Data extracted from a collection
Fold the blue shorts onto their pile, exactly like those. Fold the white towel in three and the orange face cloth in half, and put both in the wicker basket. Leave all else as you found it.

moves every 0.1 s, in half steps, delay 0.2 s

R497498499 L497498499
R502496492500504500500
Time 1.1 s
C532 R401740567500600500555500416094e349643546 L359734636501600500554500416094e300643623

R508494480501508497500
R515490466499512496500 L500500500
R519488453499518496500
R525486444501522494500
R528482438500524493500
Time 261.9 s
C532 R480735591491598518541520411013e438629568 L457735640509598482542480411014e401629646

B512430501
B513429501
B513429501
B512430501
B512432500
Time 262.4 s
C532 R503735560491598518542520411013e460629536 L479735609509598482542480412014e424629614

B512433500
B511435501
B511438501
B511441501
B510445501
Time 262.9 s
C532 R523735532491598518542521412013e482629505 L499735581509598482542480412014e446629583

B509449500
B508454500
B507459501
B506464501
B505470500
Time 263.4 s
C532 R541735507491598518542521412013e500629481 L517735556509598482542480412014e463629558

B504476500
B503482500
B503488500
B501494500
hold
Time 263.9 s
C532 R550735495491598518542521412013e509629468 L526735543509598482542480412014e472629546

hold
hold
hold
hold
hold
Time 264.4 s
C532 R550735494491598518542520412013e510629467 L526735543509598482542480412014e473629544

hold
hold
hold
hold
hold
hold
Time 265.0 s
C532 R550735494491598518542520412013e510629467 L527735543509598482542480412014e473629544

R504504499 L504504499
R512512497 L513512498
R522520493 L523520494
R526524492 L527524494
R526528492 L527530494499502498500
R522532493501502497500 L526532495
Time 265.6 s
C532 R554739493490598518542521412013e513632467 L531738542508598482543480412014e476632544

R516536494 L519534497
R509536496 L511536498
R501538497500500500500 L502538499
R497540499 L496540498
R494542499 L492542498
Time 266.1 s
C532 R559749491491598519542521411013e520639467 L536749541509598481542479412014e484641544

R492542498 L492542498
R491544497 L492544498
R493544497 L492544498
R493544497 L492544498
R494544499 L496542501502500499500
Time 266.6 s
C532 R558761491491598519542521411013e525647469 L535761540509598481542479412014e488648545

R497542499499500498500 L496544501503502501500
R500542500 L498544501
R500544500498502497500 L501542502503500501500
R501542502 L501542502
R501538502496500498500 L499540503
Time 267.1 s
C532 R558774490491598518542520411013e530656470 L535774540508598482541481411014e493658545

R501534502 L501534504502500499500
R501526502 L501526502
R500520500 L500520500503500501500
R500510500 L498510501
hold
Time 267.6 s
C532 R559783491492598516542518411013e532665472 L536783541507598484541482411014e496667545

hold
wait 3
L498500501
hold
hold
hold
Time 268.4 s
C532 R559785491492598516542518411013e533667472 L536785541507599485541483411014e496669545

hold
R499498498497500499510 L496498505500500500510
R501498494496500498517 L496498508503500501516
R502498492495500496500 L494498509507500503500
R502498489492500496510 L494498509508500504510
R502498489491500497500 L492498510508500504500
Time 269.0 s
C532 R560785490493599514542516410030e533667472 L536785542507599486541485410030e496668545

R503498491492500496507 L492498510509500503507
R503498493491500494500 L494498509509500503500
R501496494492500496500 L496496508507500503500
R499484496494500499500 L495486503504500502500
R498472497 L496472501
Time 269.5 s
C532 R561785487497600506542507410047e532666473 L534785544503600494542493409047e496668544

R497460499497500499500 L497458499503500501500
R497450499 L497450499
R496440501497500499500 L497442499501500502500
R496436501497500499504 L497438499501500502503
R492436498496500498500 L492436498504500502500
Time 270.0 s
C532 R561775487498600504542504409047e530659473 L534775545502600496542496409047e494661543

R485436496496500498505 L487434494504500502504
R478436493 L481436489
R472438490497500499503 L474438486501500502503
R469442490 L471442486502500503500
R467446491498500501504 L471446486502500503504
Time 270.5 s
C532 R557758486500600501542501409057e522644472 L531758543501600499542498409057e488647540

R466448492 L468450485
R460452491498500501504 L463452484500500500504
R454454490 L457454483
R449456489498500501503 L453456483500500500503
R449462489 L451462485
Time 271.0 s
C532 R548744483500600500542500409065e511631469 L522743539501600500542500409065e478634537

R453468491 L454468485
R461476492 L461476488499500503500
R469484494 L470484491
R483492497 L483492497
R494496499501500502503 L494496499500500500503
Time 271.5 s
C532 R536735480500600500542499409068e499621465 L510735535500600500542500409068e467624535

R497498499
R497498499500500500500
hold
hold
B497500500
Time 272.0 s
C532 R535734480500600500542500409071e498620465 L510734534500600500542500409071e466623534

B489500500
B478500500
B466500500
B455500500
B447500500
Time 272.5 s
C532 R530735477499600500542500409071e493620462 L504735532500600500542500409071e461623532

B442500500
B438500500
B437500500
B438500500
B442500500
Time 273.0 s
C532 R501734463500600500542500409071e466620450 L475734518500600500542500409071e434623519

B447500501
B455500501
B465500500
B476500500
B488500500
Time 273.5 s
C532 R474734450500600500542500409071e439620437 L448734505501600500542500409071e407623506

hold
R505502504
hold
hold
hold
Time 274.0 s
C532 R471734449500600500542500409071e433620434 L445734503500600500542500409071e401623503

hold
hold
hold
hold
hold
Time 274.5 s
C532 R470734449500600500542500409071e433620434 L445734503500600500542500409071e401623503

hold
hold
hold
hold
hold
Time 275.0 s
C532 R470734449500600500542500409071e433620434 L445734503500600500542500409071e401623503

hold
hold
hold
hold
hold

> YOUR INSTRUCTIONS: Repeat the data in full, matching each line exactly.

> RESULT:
Fold the blue shorts onto their pile, exactly like those. Fold the white towel in three and the orange face cloth in half, and put both in the wicker basket. Leave all else as you found it.

moves every 0.1 s, in half steps, delay 0.2 s

R497498499 L497498499
R502496492500504500500
Time 1.1 s
C532 R401740567500600500555500416094e349643546 L359734636501600500554500416094e300643623

R508494480501508497500
R515490466499512496500 L500500500
R519488453499518496500
R525486444501522494500
R528482438500524493500
Time 261.9 s
C532 R480735591491598518541520411013e438629568 L457735640509598482542480411014e401629646

B512430501
B513429501
B513429501
B512430501
B512432500
Time 262.4 s
C532 R503735560491598518542520411013e460629536 L479735609509598482542480412014e424629614

B512433500
B511435501
B511438501
B511441501
B510445501
Time 262.9 s
C532 R523735532491598518542521412013e482629505 L499735581509598482542480412014e446629583

B509449500
B508454500
B507459501
B506464501
B505470500
Time 263.4 s
C532 R541735507491598518542521412013e500629481 L517735556509598482542480412014e463629558

B504476500
B503482500
B503488500
B501494500
hold
Time 263.9 s
C532 R550735495491598518542521412013e509629468 L526735543509598482542480412014e472629546

hold
hold
hold
hold
hold
Time 264.4 s
C532 R550735494491598518542520412013e510629467 L526735543509598482542480412014e473629544

hold
hold
hold
hold
hold
hold
Time 265.0 s
C532 R550735494491598518542520412013e510629467 L527735543509598482542480412014e473629544

R504504499 L504504499
R512512497 L513512498
R522520493 L523520494
R526524492 L527524494
R526528492 L527530494499502498500
R522532493501502497500 L526532495
Time 265.6 s
C532 R554739493490598518542521412013e513632467 L531738542508598482543480412014e476632544

R516536494 L519534497
R509536496 L511536498
R501538497500500500500 L502538499
R497540499 L496540498
R494542499 L492542498
Time 266.1 s
C532 R559749491491598519542521411013e520639467 L536749541509598481542479412014e484641544

R492542498 L492542498
R491544497 L492544498
R493544497 L492544498
R493544497 L492544498
R494544499 L496542501502500499500
Time 266.6 s
C532 R558761491491598519542521411013e525647469 L535761540509598481542479412014e488648545

R497542499499500498500 L496544501503502501500
R500542500 L498544501
R500544500498502497500 L501542502503500501500
R501542502 L501542502
R501538502496500498500 L499540503
Time 267.1 s
C532 R558774490491598518542520411013e530656470 L535774540508598482541481411014e493658545

R501534502 L501534504502500499500
R501526502 L501526502
R500520500 L500520500503500501500
R500510500 L498510501
hold
Time 267.6 s
C532 R559783491492598516542518411013e532665472 L536783541507598484541482411014e496667545

hold
wait 3
L498500501
hold
hold
hold
Time 268.4 s
C532 R559785491492598516542518411013e533667472 L536785541507599485541483411014e496669545

hold
R499498498497500499510 L496498505500500500510
R501498494496500498517 L496498508503500501516
R502498492495500496500 L494498509507500503500
R502498489492500496510 L494498509508500504510
R502498489491500497500 L492498510508500504500
Time 269.0 s
C532 R560785490493599514542516410030e533667472 L536785542507599486541485410030e496668545

R503498491492500496507 L492498510509500503507
R503498493491500494500 L494498509509500503500
R501496494492500496500 L496496508507500503500
R499484496494500499500 L495486503504500502500
R498472497 L496472501
Time 269.5 s
C532 R561785487497600506542507410047e532666473 L534785544503600494542493409047e496668544

R497460499497500499500 L497458499503500501500
R497450499 L497450499
R496440501497500499500 L497442499501500502500
R496436501497500499504 L497438499501500502503
R492436498496500498500 L492436498504500502500
Time 270.0 s
C532 R561775487498600504542504409047e530659473 L534775545502600496542496409047e494661543

R485436496496500498505 L487434494504500502504
R478436493 L481436489
R472438490497500499503 L474438486501500502503
R469442490 L471442486502500503500
R467446491498500501504 L471446486502500503504
Time 270.5 s
C532 R557758486500600501542501409057e522644472 L531758543501600499542498409057e488647540

R466448492 L468450485
R460452491498500501504 L463452484500500500504
R454454490 L457454483
R449456489498500501503 L453456483500500500503
R449462489 L451462485
Time 271.0 s
C532 R548744483500600500542500409065e511631469 L522743539501600500542500409065e478634537

R453468491 L454468485
R461476492 L461476488499500503500
R469484494 L470484491
R483492497 L483492497
R494496499501500502503 L494496499500500500503
Time 271.5 s
C532 R536735480500600500542499409068e499621465 L510735535500600500542500409068e467624535

R497498499
R497498499500500500500
hold
hold
B497500500
Time 272.0 s
C532 R535734480500600500542500409071e498620465 L510734534500600500542500409071e466623534

B489500500
B478500500
B466500500
B455500500
B447500500
Time 272.5 s
C532 R530735477499600500542500409071e493620462 L504735532500600500542500409071e461623532

B442500500
B438500500
B437500500
B438500500
B442500500
Time 273.0 s
C532 R501734463500600500542500409071e466620450 L475734518500600500542500409071e434623519

B447500501
B455500501
B465500500
B476500500
B488500500
Time 273.5 s
C532 R474734450500600500542500409071e439620437 L448734505501600500542500409071e407623506

hold
R505502504
hold
hold
hold
Time 274.0 s
C532 R471734449500600500542500409071e433620434 L445734503500600500542500409071e401623503

hold
hold
hold
hold
hold
Time 274.5 s
C532 R470734449500600500542500409071e433620434 L445734503500600500542500409071e401623503

hold
hold
hold
hold
hold
Time 275.0 s
C532 R470734449500600500542500409071e433620434 L445734503500600500542500409071e401623503

hold
hold
hold
hold
hold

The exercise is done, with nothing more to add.